For him “Again!” and “Finish!” were more than just words he’d bellow out during a tournament. For him, they were a mantra that was bigger than a sport.
You do things “Again!” to make yourself better.
You “Finish!” things so that they actually count.
I can’t become the man I need to be in the lives of the people around me unless I do the things I’m supposed to do “Again!”…and “Again!”…and “Again!” And when I get tired of, annoyed by, or sidetracked from the responsibilities I have as a man, I can still hear that low-pitched, echo in my head, urging me with one word…

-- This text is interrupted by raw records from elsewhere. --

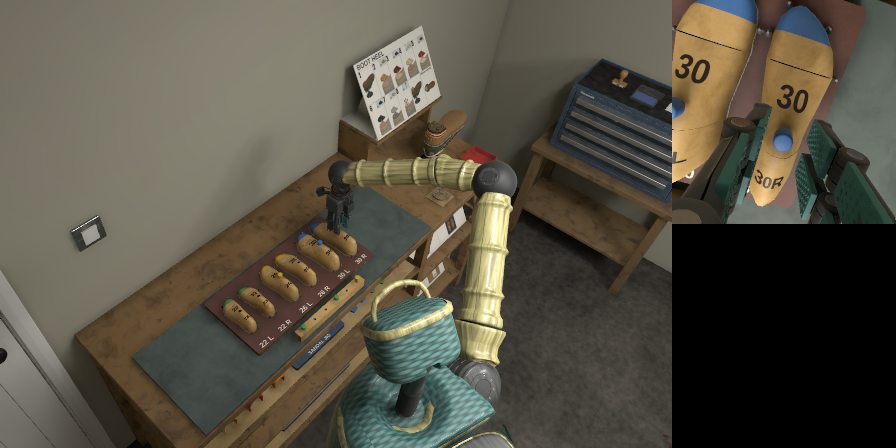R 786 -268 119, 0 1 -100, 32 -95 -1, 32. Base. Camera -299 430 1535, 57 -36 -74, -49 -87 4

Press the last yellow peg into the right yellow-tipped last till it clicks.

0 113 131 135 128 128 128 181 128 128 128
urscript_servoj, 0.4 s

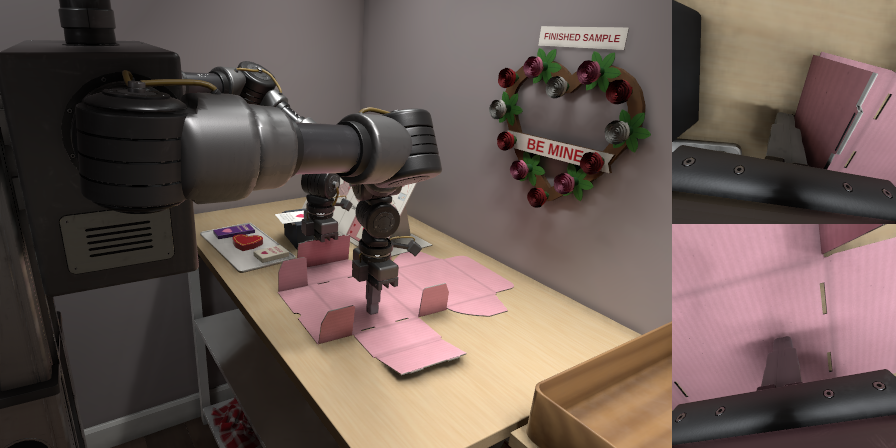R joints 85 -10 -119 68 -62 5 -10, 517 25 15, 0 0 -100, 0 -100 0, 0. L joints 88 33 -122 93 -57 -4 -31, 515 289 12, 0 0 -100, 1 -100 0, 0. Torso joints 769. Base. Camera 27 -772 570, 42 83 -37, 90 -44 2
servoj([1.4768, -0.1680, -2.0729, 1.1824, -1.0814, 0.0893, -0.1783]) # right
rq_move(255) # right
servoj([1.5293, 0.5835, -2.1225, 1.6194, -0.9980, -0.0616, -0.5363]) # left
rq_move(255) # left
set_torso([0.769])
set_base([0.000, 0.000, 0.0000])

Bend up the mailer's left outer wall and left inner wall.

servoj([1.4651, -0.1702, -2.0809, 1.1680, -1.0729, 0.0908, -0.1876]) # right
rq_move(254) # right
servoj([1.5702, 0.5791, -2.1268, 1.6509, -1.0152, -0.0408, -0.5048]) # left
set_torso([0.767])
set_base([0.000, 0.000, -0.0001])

All I have ever wanted, since the moment I became a “grown-up”, is for my life to count, and I know that it won’t if I don’t “Finish!” the things I’m supposed to “Finish!”. When I’m in the middle of what seems like an infinite, unendurable circumstance that makes me want to quit a project I’m working on, there, in the back of my head, I hear the commanding voice of a coach;
Recently I had stepped outside, saw the colors and felt the fall breeze, and was reminded that it was that time of year again: wrestling season. I can still feel it in my bones, even though I’ve been away from the sport for more than a decade. Every former wrestler can feel it when fall comes around. It’s strange how, years later, being a wrestler still is part of your DNA.
Sadly, this is the first wrestling season where Pick is not physically with us. He lost his fight with cancer 10 months ago. Fittingly, his memorial service was in our alma mater’s gym, with the mats rolled out. But, wrestling season or not, he has been with me ever since I left. Through career changes, life’s curveballs, goal chases, and evolving relationships, he continues to urge me to be better by doing things “Again!”. He continues to not let me quit what I start, pushing me to “Finish!”.
From beyond the grave, that dude is still the voice in my head.